It is unlikely that c-Jun and mTORC1 are the only pathways involved in demyelination in response to mitochondrial damage in SCs, but we believe they may form an important hub controlling this process together with the ISR. Our pharmacological and genetic approaches revealed that c-Jun, mTORC1, and ISR are interconnected, with mTORC1 playing a central role and possibly modulating the other two pathways (Figure 8). An interesting hypothesis that we would like to explore in the future is that the global control of translation is a key response in SCs downstream of mitochondrial damage. ISR and mTORC1 (in particular its 4E-BP1 arm) are two of the most important pathways regulating cellular translation rates. Activation of the ISR through phosphorylation of eIF2α inhibits global translation and simultaneously promotes the expression of stress response genes in a response coordinated by ATF4. On the other hand, mTORC1 phosphorylates 4E-BP1 relieving its inhibition of eIF4E and promoting translation (Ryoo and Vasudevan, 2017). Therefore, it is interesting that treatment with rapamycin (an approach that should reduce global translation levels) was able to ameliorate the demyelination phenotype of Phb1-SCKO mice, while treatment with ISRIB (an ISR inhibitor that should increase global translation levels) was detrimental for the demyelinating pathology (Della-Flora Nunes et al., 2021).
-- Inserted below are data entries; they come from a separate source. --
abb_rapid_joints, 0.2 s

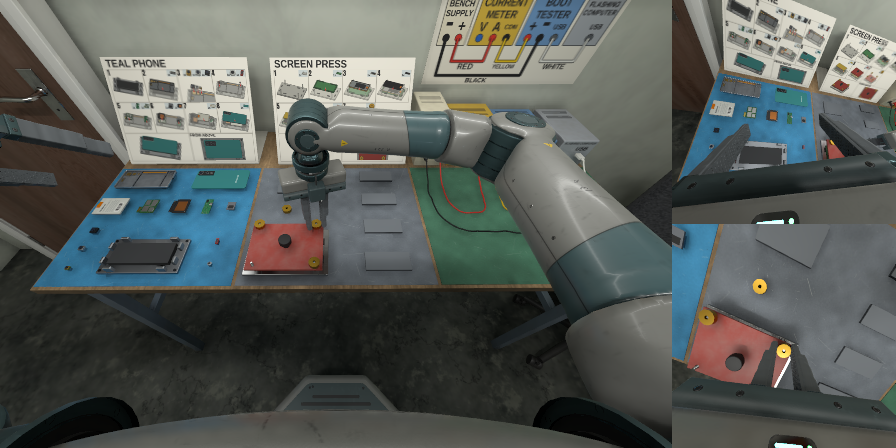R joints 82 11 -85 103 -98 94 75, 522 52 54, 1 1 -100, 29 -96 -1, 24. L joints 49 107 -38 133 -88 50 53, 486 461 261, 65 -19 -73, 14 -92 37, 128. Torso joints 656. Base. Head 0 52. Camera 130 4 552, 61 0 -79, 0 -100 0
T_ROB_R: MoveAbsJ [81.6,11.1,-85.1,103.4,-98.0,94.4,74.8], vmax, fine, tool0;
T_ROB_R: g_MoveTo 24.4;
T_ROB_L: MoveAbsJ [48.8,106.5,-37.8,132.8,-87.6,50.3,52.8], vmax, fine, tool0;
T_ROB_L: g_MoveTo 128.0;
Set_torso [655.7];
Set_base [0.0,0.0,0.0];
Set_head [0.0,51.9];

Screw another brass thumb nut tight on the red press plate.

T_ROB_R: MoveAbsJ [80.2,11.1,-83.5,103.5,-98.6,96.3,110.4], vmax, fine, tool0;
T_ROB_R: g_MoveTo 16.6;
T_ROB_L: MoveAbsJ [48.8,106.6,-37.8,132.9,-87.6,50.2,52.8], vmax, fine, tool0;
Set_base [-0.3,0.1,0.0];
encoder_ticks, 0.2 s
Moreover, it is intriguing that ISRIB was specifically able to modulate the phosphorylation levels of 4E-BP1 and had little effect on S6. This hypothesis is particularly compelling since, in a model of CMT1B, aberrant activation of translation has already been shown to underlie demyelination in the context of ISR (D’Antonio et al., 2013).
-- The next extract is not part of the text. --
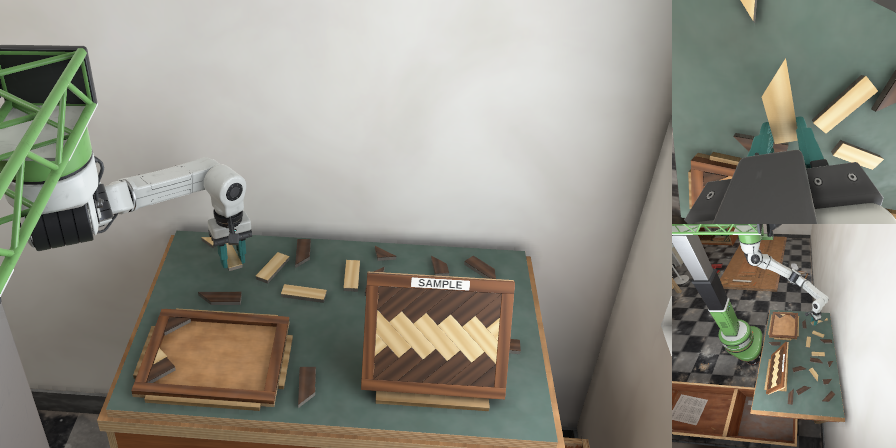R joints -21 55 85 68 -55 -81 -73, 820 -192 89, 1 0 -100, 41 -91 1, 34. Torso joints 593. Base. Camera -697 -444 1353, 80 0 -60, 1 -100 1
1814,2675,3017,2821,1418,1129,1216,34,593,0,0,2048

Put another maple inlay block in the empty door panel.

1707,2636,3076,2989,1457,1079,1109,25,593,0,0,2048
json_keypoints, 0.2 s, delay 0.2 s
In conclusion, this study reveals that mTORC1 and c-Jun may participate in the SC response to mitochondrial damage and that long-term activation of these pathways may be detrimental for myelin maintenance in the PNS. We propose this maladaptive response as a new mechanism by which perturbations in SC mitochondria trigger demyelination. This furthers our understating of how SCs respond to mitochondrial damage and could be relevant in the context of peripheral neuropathies. The link between c-Jun, mTORC1 and ISR evaluated in our study is also likely to be relevant to other cell types, and may help to advance the general understanding of cellular adaptations elicited in response to mitochondrial dysfunction.
Materials and methods
Animal models, genotyping, and injections
Request a detailed protocolAll animal procedures have been approved by the Institutional Animal Care and Use Committee (IACUC) of the Roswell Park Cancer Institute (Buffalo-NY, USA), and followed the guidelines stablished by the NIH’s Guide for the Care and Use of Laboratory Animals and the regulations in place at the University at Buffalo (Buffalo-NY, USA). Animals were housed separated by gender in groups of at most five per cage and kept in a 12 hr light/dark cycle with water and food ad libitum. Mpz-Cre and Phb1 floxed animals were previously described (Feltri et al., 1999; He et al., 2011). Mice were also crossed to the PhAM reporter line (Jackson Laboratories Stock No: 018385) (Pham et al., 2012) and to Jun floxed mice (Behrens et al., 2002). Animals were kept in a C57BL/6 and 129 mixed genetic background and analyses were performed from littermates. Animals carrying one or two floxed Phb1 alleles but no Cre were used as controls, other than for the experiments with PhaM mice, where Control mice were Phb1wt/wt; Mpz-Cre; PhAM, while Phb1-SCKO mice were Phb1fl/fl; Mpz-Cre; PhAM. No animals were excluded from this study. Genotyping was performed from genomic DNA as previously described for Mpz-Cre (Feltri et al., 1999), Phb1 floxed animals (He et al., 2011), PhaM (Della-Flora Nunes et al., 2021), and Jun (Parkinson et al., 2008). Rapamycin (LC Laboratories Cat# R-5000) was prepared as described previously (Beirowski et al., 2017) and administered intraperitoneally at 10 mg/kg daily from P20 to P40. ISRIB (Cayman chemicals Cat# 16258) was prepared as described previously (Chou et al., 2017) and administered intraperitoneally at 2.5 mg/kg daily from P20 to P40. For the above treatments, animals were randomly allocated to Vehicle or treatment group.
Morphological assessments
Request a detailed protocolMorphological analyses were performed as described previously (Della-Flora Nunes et al., 2021). Quantification of morphological parameters in electron micrographs in Figure 1 used data of ten randomly selected fields at ×2900 magnification, which resulted in the evaluation of ~95–150 axons per sample. Analysis reported on Figure 7—figure supplement 2 included about 20–30 randomly selected fields of view at ×2900 magnification, which resulted in the evaluation of ~250–450 axons per sample. Data were quantified using the cell counter plugin of ImageJ Fiji v1.52p (Rueden et al., 2017; Schindelin et al., 2012). Axons were considered to be degenerating when one of the following conditions was present: 1. visible transport defects that originated accumulation of organelles and vesicles inside the axon; 2. Axonal shrinkage resulting in blackened axon appearance under EM; and 3. Axonal swelling causing appearance of disperse distribution of microtubules and neurofilaments.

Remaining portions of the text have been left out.